Decision Date30 May 1906
Citation94 S.W. 273,196 Mo. 517
PartiesWEST, Administrator, Appellant, v. BAILEY, Administrator, et al
CourtMissouri Supreme Court

Appeal from Linn Circuit Court. -- Hon. Jno. P. Butler, Judge.

Reversed and remanded (with directions).

H. J West and T. M. Bresnehen for appellant.

(1) The court erred in its construction of the eighth clause of the will. This bequest creates a trust fund to be invested in a homestead for Mrs. Graves, with title in her for life and remainder to her children and their descendants; and the judgment of the trial court directing the plaintiff to pay this trust fund to her is contrary to the plain terms of the will. The court does not direct that any part of this legacy be paid to her at this time, but reserves to itself the right hereafter to direct the payment of the whole or any part of it to her, thus not only defeating the intention of the testator that the legacy should be invested in a homestead but depriving the children of any interest in the legacy. To so divert this fund not only violates the plain terms of the will as to how the legacy should be invested and preserved for Mrs. Graves, but actually takes from her children and gives to her the bounty that was intended and provided by the testator for them. In order to do this the court must disregard the will of the testator and substitute in its place one made by the court. The court cannot make a will for the testator; its only power is to construe and carry into effect, as nearly as possible, the will made by him. Drake v. Crane, 127 Mo. 85; Garth v. Garth, 139 Mo. 456; Women's Christian Association v. Kansas City, 147 Mo. 103; Clotilde v. Leitz, 157 Mo 439; RoBards v. Brown, 167 Mo. 447. (2) The court erred in undertaking to reserve to itself the right to make other and further orders, judgments and decrees in the cause with reference to the payment of the Graves legacy and the legacy to the children of Thomas E. Newkirk. The judgment ought to be final, disposing of all the matters in controversy, with nothing left for the future determination of the court. There can be but one final judgment in a cause, and that must dispose of all the matters in issue. Deickhart v. Rutgers, 45 Mo. 132; Caulfield v. Farish, 24 Mo.App. 110; Russell v. Railroad, 154 Mo. 428; Seay v. Sanders, 88 Mo.App. 478.

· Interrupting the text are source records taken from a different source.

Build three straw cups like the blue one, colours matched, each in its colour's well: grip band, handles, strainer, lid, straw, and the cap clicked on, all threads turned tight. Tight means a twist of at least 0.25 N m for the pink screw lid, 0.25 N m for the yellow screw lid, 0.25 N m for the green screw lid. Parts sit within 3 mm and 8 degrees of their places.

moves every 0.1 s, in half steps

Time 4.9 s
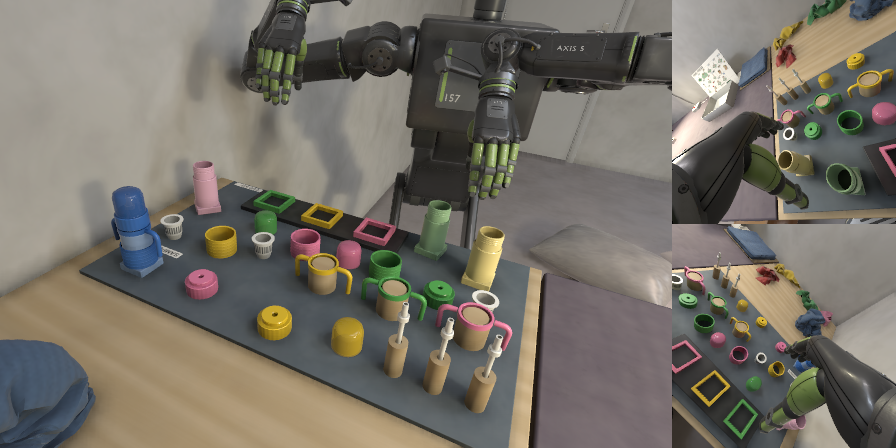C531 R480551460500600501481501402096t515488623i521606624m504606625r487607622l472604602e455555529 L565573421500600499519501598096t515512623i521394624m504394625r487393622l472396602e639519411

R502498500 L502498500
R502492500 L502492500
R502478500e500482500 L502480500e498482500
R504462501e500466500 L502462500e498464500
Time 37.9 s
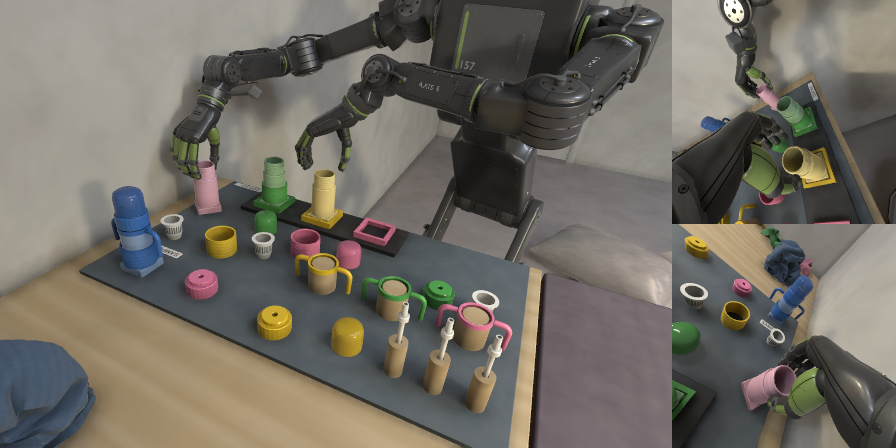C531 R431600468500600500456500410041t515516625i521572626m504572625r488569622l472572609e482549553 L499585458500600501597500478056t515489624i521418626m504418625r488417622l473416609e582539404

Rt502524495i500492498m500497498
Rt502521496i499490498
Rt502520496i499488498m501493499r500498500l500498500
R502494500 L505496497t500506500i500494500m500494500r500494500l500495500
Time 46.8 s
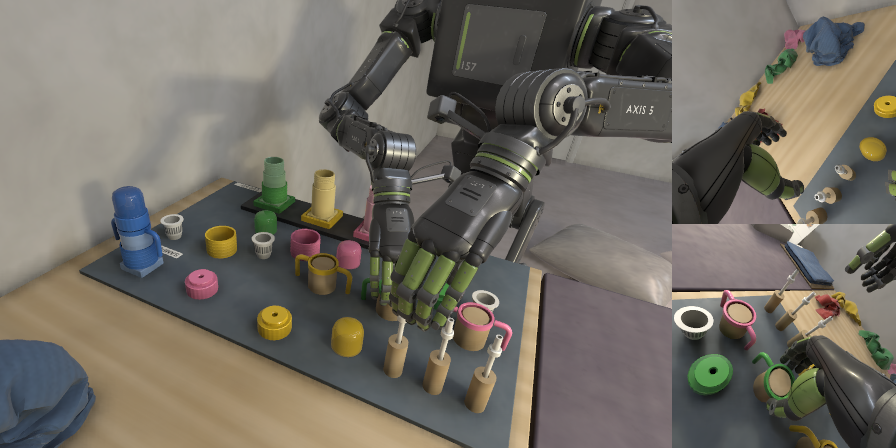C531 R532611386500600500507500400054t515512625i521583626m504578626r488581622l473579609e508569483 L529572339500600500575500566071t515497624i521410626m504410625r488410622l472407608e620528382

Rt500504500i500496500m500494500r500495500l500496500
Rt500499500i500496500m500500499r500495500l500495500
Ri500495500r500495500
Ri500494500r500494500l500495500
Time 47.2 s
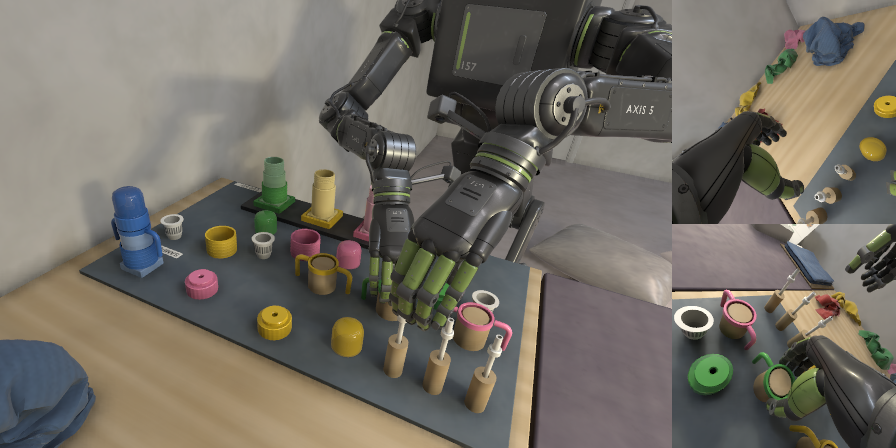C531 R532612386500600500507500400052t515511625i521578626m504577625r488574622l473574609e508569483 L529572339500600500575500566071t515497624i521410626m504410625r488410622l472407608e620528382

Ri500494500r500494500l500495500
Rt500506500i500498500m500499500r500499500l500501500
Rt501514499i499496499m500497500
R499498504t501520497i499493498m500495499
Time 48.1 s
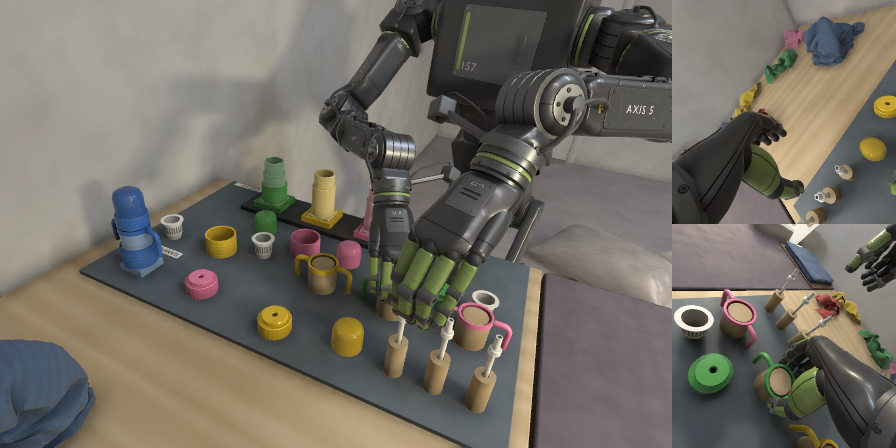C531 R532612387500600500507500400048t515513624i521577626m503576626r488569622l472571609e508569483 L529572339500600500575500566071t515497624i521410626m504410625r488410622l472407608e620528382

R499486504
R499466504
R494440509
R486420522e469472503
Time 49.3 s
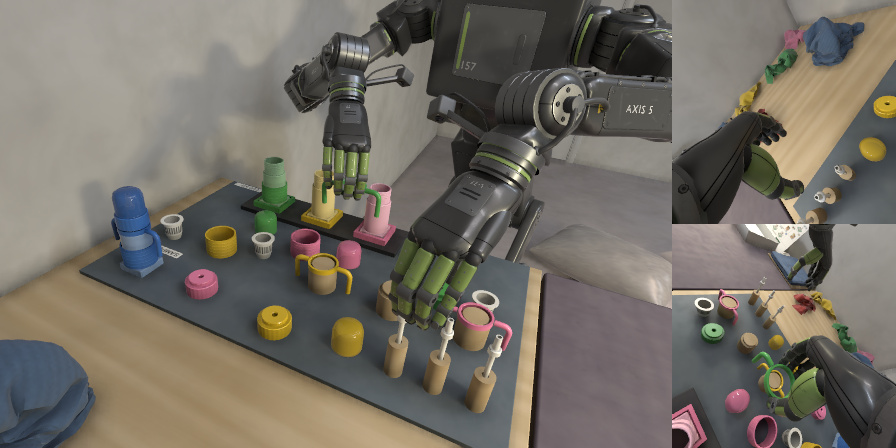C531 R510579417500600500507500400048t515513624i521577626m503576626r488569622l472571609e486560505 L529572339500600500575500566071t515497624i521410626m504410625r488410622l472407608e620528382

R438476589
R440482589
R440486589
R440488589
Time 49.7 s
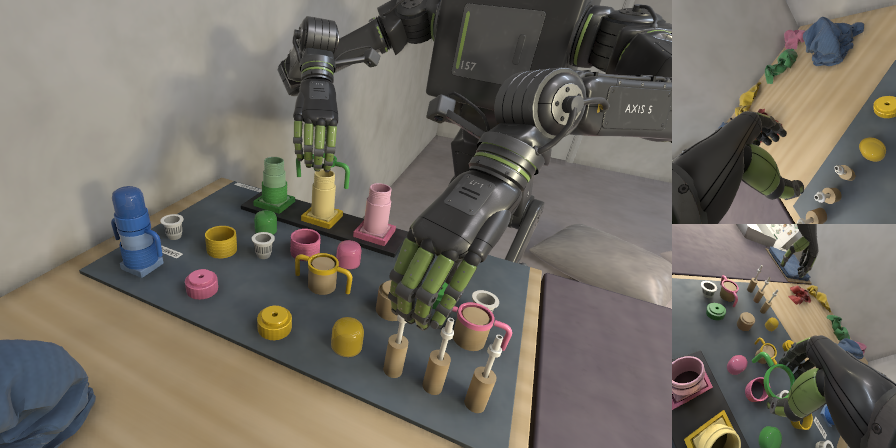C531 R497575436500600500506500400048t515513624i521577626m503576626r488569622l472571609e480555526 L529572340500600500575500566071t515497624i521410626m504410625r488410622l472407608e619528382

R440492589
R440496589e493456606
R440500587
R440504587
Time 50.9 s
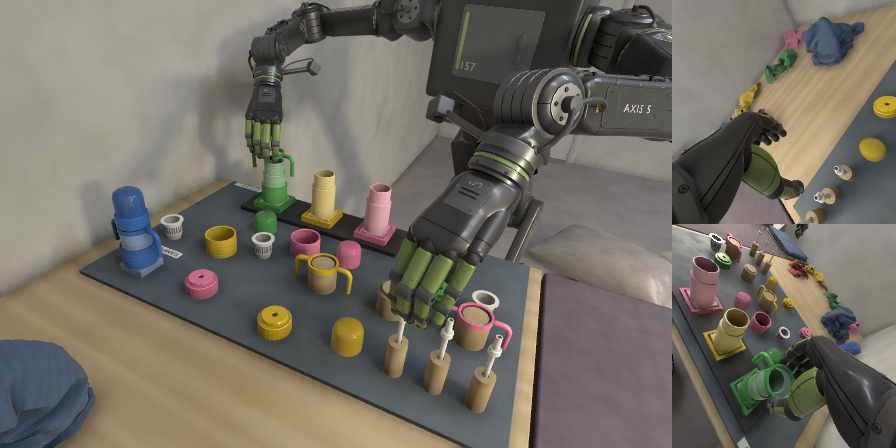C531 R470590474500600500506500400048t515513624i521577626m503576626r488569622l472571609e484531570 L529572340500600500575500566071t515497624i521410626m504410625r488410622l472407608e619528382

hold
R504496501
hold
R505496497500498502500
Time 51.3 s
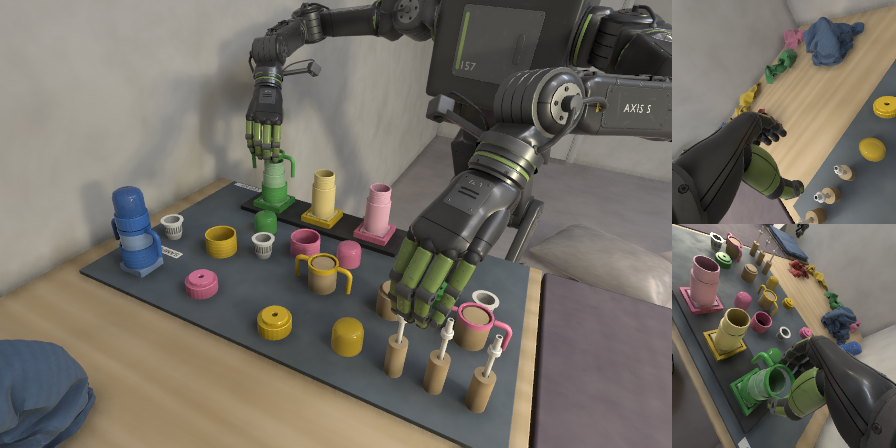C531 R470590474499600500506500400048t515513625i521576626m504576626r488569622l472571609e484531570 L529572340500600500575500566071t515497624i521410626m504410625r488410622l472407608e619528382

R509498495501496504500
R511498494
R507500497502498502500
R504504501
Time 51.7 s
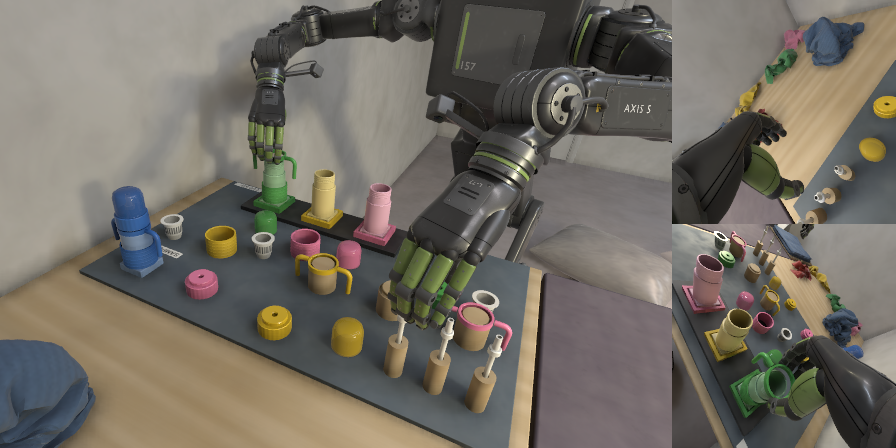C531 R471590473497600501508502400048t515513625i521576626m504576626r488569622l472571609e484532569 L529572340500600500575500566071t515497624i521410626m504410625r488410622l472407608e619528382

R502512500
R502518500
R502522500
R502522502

VALLIANT, J. Graves, J., not sitting.

OPINION

VALLIANT, J.

Plaintiff, as administrator de bonis non with the will annexed, of the estate of Cyrus Newkirk, deceased, brings this suit in equity against the widow, children and grandchildren of the testator, praying the court to construe the will. There was a decree of the court construing the will and from that decree the plaintiff has appealed. Since the rendition of the decree the widow of the testator has died, and her administrator has been made a party to the suit. The testator left surviving him his widow, two sons, three daughters, the children of one deceased son and the children of one deceased daughter. He left an estate consisting of real and personal property. It is not necessary to copy the will here in full as it is long and as there are only two clauses of it which appellant contends were not correctly construed by the decree in the circuit court. We will therefore give our attention particularly to those two clauses.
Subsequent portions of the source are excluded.